Potential Liabilities of Auditors

When an auditor signs off on financial statements, they take on a significant responsibility. But what happens if those statements are found to be incorrect or misleading? In this section, we’ll explore the potential liabilities of auditors to companies, shareholders, and third parties.

Liability for Audit Failures

The Civil Code (CC) provides for certain liabilities of auditors in relation to their audit work.
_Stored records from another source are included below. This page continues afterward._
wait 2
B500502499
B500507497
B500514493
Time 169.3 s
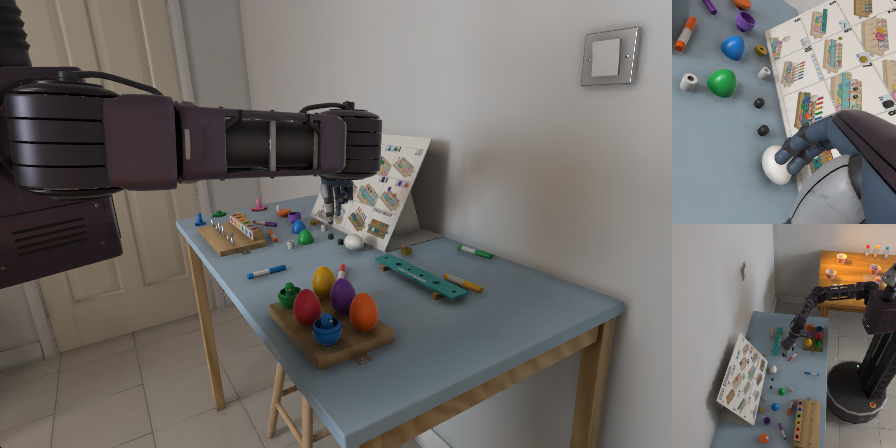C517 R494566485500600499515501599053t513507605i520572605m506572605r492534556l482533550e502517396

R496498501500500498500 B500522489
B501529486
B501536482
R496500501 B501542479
These include:

  • Failure to Perform Duties Properly: If an auditor fails to perform their duties properly and the financial statements they signed are incorrect, they may face liability (Article 401, CC).
  • Involvement in Company Transactions: An auditor who is involved in a transaction with a company they audit may be held liable if that transaction results in harm to the company or its shareholders (Article 402, CC).
  • Failure to Detect Irregularities: If an auditor fails to detect any irregularities or inaccuracies in financial statements and this failure causes any harm to third parties, including investors, they can also face liability.

Auditor Responsibilities

In addition to performing their duties properly, auditors have a responsibility to disclose information about which they have knowledge that is important for the preparation of financial statements (Article 405, CC). If an auditor fails to meet these responsibilities, they may be held liable.

Determining Liability

The liability of auditors is determined on a case-by-case basis. The audited accounts must be signed by at least one auditor and contain their audit opinion. If there are any irregularities or inaccuracies in the financial statements, the auditor’s responsibility can be triggered.